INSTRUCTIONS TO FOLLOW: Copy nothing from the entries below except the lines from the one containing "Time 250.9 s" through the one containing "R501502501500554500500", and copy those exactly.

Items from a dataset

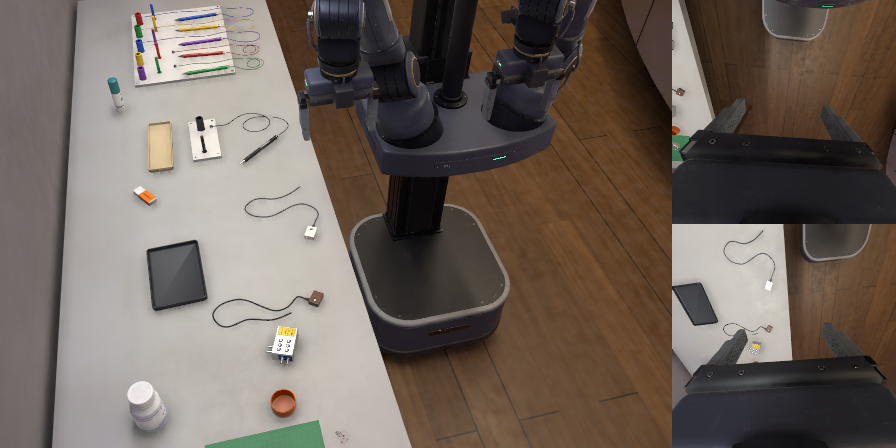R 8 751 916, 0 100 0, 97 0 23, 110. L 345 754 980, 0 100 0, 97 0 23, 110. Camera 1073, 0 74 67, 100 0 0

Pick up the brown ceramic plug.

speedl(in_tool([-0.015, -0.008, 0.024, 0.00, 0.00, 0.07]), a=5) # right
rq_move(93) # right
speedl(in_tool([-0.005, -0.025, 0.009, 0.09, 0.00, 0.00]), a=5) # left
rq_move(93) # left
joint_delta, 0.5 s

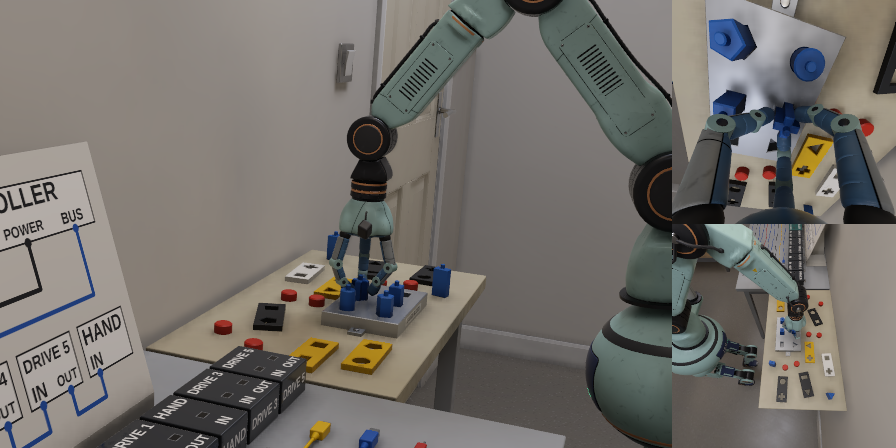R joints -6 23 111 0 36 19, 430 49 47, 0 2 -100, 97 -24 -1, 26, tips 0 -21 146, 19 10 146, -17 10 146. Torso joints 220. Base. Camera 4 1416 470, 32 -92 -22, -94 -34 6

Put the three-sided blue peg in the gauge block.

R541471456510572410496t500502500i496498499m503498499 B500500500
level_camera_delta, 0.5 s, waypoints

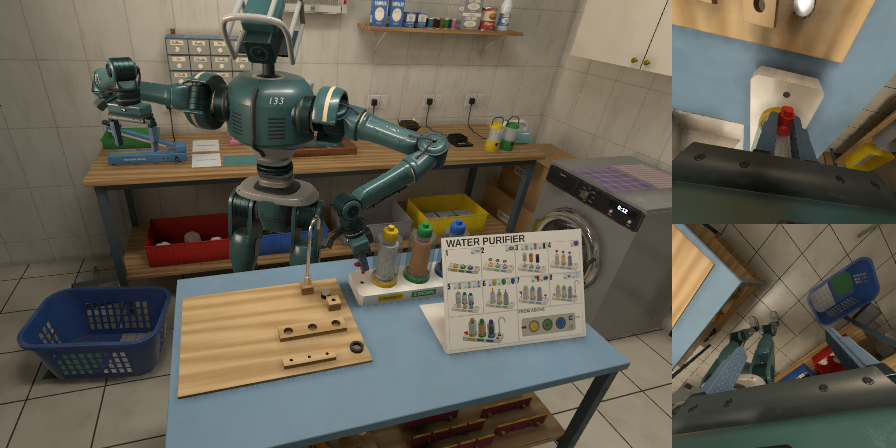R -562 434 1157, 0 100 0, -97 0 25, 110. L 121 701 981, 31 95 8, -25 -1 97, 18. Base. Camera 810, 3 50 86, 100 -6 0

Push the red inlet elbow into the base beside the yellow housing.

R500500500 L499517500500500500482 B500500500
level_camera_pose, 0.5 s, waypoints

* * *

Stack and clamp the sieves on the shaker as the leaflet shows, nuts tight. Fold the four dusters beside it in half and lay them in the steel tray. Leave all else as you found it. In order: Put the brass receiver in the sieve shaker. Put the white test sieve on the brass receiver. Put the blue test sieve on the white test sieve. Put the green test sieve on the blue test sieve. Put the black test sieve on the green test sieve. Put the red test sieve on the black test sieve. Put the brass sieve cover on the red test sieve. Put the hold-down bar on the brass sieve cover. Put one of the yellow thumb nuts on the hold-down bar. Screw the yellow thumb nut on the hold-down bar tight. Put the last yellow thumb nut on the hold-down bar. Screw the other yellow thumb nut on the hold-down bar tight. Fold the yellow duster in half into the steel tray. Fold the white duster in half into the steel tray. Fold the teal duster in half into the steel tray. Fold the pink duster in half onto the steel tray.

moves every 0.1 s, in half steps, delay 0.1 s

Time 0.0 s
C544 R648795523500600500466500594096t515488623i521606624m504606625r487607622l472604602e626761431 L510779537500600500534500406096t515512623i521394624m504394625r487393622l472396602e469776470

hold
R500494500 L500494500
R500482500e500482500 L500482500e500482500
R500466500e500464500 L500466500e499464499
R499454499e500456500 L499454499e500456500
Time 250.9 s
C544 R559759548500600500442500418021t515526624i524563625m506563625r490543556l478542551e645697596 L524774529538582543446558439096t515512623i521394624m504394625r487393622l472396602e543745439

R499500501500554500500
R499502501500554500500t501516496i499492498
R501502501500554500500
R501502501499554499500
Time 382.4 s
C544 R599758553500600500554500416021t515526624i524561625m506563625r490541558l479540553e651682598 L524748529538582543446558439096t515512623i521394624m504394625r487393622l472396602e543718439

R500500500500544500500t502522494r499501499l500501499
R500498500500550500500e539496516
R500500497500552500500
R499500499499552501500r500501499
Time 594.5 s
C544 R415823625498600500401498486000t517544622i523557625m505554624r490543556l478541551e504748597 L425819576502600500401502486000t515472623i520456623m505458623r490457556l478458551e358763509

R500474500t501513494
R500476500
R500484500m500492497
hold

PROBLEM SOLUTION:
Time 250.9 s
C544 R559759548500600500442500418021t515526624i524563625m506563625r490543556l478542551e645697596 L524774529538582543446558439096t515512623i521394624m504394625r487393622l472396602e543745439

R499500501500554500500
R499502501500554500500t501516496i499492498
R501502501500554500500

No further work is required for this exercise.